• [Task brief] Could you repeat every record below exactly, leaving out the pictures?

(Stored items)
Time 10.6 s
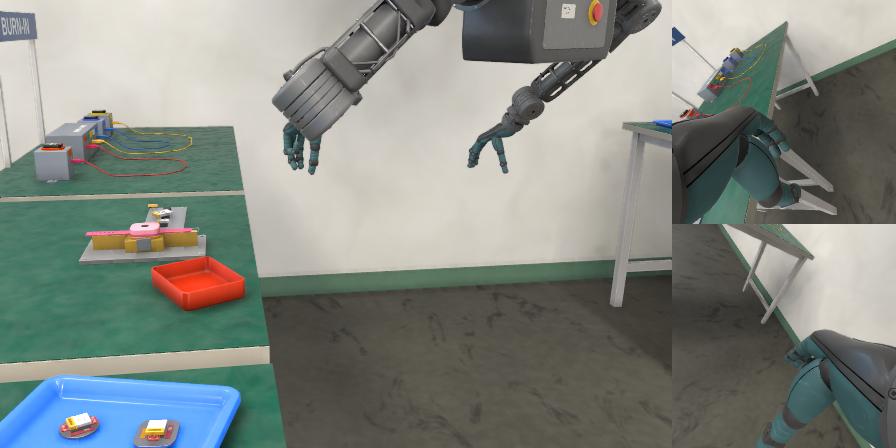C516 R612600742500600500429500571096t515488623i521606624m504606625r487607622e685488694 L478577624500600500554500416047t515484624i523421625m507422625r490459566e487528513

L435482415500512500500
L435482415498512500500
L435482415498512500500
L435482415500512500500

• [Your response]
Time 10.6 s
C516 R612600742500600500429500571096t515488623i521606624m504606625r487607622e685488694 L478577624500600500554500416047t515484624i523421625m507422625r490459566e487528513

L435482415500512500500
L435482415498512500500
L435482415498512500500
L435482415500512500500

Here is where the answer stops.